When I opened the gate to let her in for
the second session, a young man was with her. Late twenties, tall, slender,
with a high brow, thinning blond hair, Lucy’s pale skin and brown eyes, and an
even more painful version of her smile.

She introduced him as her brother, Peter,
and he said, “Nice to meet you,” in a low, sleepy voice. We shook. His hand was
bony and cold, yet soft.

“You’re welcome to come in, take a walk on
the beach.”

“No, thanks, I’ll just stay in the car.”
He opened the passenger door and looked at Lucy. She watched him get in. It was
a warm day but he wore a heavy brown sweater over a white shirt, old jeans, and
sneakers.

At the gate Lucy turned to look back,
again. He was slumped in the front seat, examining something in his lap.

For the next forty-five minutes, her smile
wasn’t as durable. This time, she concentrated on Shwandt, intellectualizing
about what could have led him to sink to such depths.

Her questions were rhetorical; she wanted
no answers. When she began to look beaten down, she switched the topic to Milo
and that cheered her up.

The third session, she came alone and
spent most of the time on Milo. She saw him as the Master Sleuth, and the facts
of the Bogeyman case didn’t argue with that.

Shwandt had been an equal-opportunity
butcher, choosing his victims from all over L.A. County. When it became
apparent that the crimes were connected, a task force involving detectives from
Devonshire Division to the Sheriff’s substation in Lynwood had been assembled.
But it was Milo’s work on the Carrie Fielding murder that closed all the cases.

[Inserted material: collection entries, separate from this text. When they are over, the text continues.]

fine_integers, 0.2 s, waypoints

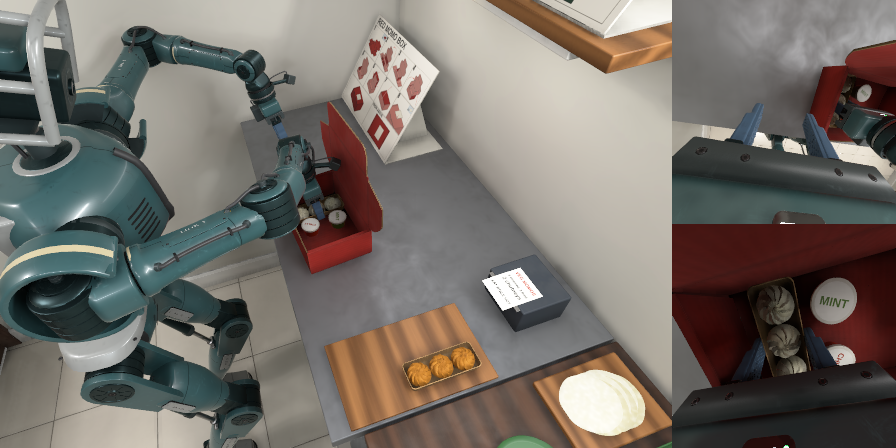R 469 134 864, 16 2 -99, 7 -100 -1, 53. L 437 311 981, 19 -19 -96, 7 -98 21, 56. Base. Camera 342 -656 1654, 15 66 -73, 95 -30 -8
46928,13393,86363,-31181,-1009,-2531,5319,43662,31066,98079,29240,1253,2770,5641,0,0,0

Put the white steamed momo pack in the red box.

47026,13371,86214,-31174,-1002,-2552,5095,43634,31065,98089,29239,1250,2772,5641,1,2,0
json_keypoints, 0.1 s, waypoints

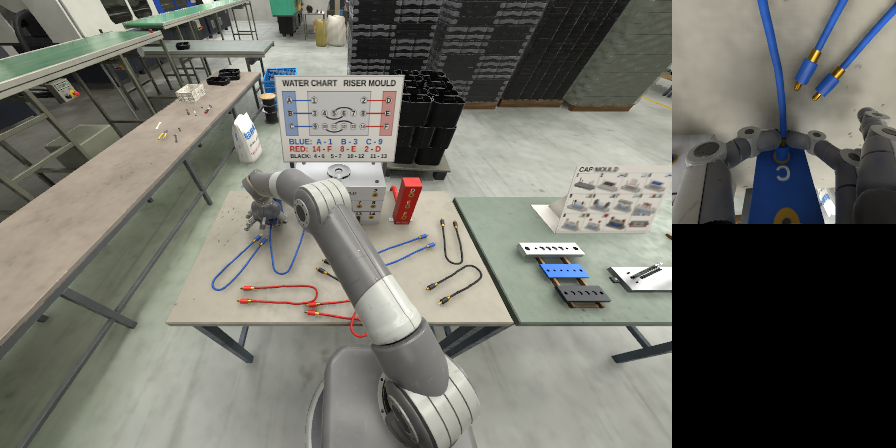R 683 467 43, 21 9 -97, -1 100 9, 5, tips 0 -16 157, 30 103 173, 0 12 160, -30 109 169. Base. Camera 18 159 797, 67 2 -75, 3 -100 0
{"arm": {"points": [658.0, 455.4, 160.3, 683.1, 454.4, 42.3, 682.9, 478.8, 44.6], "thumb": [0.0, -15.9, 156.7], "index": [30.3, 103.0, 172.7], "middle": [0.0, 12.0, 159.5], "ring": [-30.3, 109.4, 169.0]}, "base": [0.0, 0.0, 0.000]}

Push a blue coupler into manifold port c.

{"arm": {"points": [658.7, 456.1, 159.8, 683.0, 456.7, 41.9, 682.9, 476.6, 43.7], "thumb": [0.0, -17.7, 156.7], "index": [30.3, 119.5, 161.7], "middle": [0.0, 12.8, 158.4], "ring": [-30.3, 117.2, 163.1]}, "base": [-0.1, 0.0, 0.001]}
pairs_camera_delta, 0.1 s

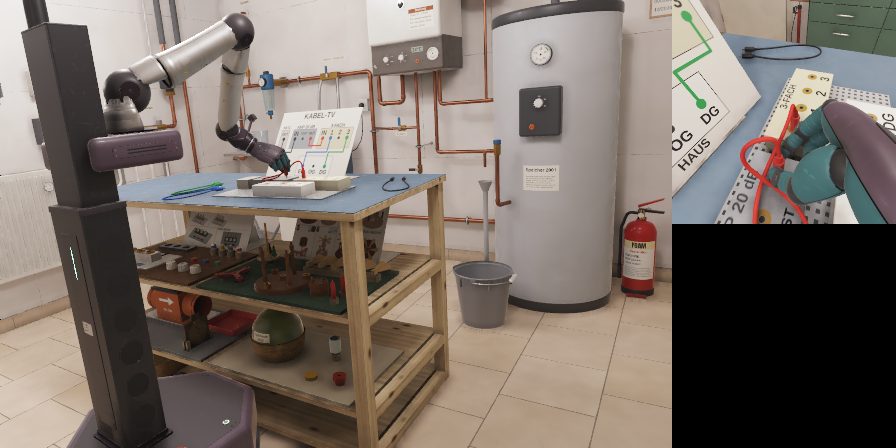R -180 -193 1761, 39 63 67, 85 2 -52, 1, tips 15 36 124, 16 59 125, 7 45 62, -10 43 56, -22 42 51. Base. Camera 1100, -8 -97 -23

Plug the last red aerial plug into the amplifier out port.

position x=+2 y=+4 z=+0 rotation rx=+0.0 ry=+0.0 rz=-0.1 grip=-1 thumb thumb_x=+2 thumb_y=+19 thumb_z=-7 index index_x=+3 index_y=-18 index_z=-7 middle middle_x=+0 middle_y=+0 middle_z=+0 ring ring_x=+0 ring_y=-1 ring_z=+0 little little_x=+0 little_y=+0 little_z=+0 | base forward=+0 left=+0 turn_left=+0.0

The Fielding case had brought the city’s
panic to a boil. A beautiful ten-year-old child from Brentwood, snatched from
her bedroom in her sleep, taken somewhere, raped, strangled, mutilated, and
degraded, her remains tossed on the median strip that bisected San Vicente
Boulevard, discovered by joggers at dawn.

As usual, the killer had left the crime
scene impeccable. Except for one possible error: a partial fingerprint on
Carrie’s bedpost.

The print didn’t match the little girl’s
parents’ or those of her nanny, and neither was it a mate for any swirls and
ridges catalogued by the FBI. The police team couldn’t conceive of the Bogeyman
as a virgin and went looking through local files, concentrating on newly
arrested felons whose data hadn’t yet been entered. No leads emerged.

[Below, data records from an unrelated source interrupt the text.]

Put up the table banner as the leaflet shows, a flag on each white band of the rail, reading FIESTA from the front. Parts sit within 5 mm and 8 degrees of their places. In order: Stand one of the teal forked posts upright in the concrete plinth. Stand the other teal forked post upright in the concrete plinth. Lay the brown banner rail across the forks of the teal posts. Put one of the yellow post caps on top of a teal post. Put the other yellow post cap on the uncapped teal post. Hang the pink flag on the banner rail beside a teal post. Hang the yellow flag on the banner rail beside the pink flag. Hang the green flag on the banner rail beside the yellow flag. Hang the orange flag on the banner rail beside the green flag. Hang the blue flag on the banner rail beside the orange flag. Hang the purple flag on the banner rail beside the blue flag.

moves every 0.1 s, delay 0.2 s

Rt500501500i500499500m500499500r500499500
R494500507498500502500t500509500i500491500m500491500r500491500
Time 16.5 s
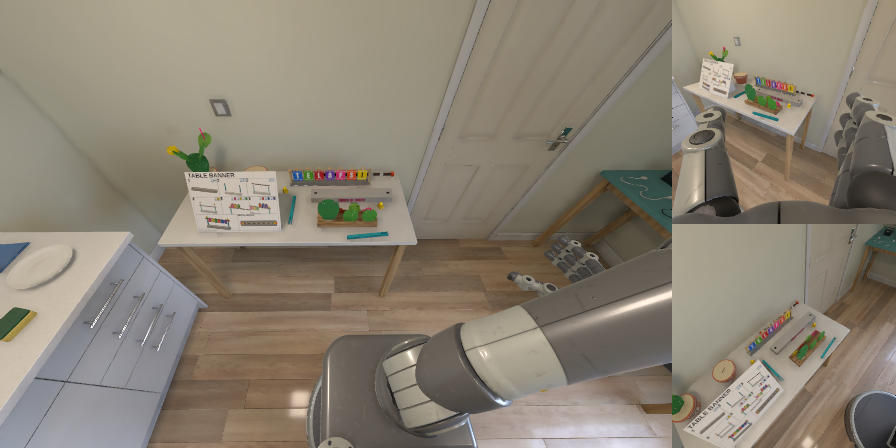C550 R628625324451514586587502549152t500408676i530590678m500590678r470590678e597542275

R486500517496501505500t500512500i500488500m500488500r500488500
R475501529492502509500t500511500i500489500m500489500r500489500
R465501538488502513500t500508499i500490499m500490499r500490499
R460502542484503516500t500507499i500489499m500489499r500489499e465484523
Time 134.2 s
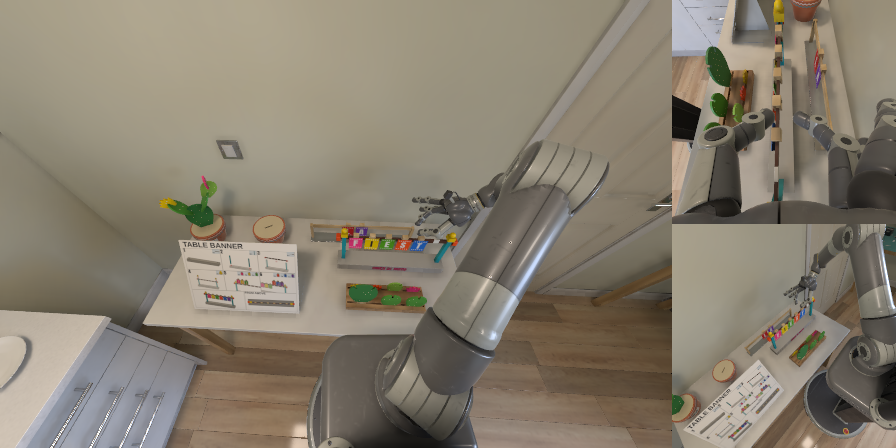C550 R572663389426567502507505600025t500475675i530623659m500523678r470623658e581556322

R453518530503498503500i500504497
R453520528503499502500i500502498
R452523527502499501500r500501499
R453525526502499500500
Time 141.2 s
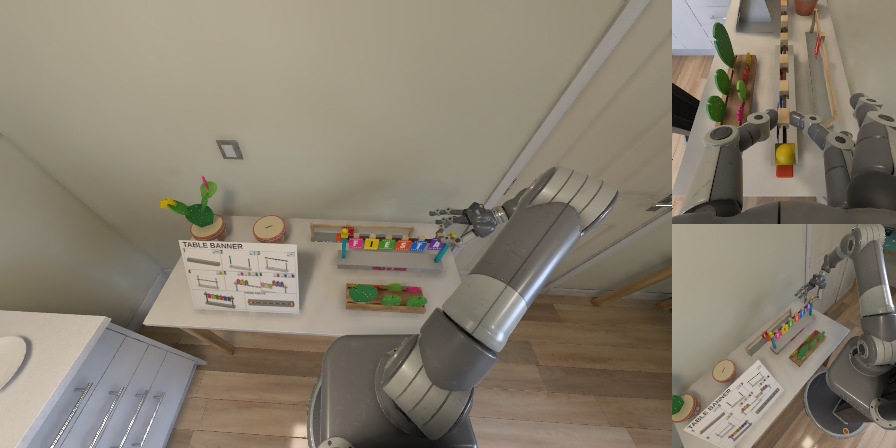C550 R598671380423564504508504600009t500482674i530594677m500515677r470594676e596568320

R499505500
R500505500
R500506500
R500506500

Then Milo returned to the Fielding house
and noticed planter’s mix in the dirt beneath Carrie’s window. Just a few
grains, virtually invisible, but the ground beneath the window was bricked.

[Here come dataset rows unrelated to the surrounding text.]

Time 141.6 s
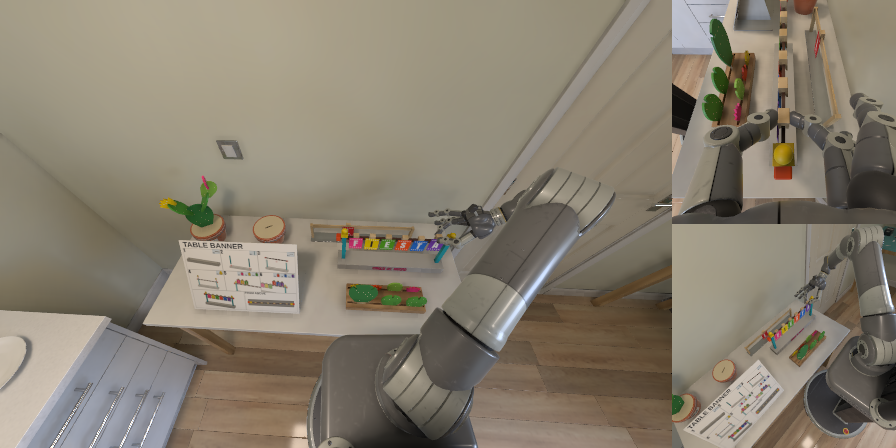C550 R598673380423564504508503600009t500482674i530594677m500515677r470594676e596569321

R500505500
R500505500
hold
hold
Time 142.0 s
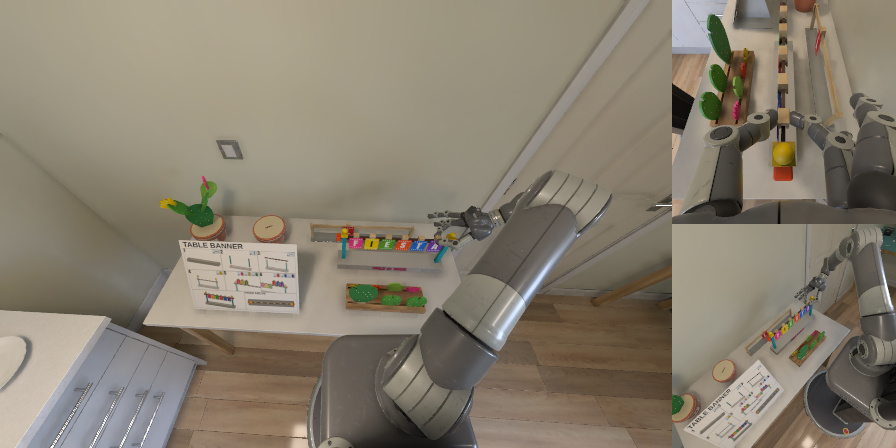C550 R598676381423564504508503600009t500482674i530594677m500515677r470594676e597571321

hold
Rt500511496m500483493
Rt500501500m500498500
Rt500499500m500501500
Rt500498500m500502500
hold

Though he doubted the importance of the
find, he asked Carrie’s parents about it. They said no new planting had been
done in their yard since summer, and their gardener confirmed it.

The street, however, had been planted
extensively—magnolia saplings put in by a city crew to replace some blighted
old carrotwoods—in a rare show of municipal pride stemming from the fact that
one of the Fieldings’ neighbors was a politician. Identical planter’s mix had
been used around the new trees.

Milo set up fingerprinting sessions for
the landscaping crew. One laborer, a new hire named Rowland Joseph Sand, didn’t
show up, and Milo went to his apartment in Venice to see why. No sign of the
man or his registered vehicle, a five-year-old black Mazda van.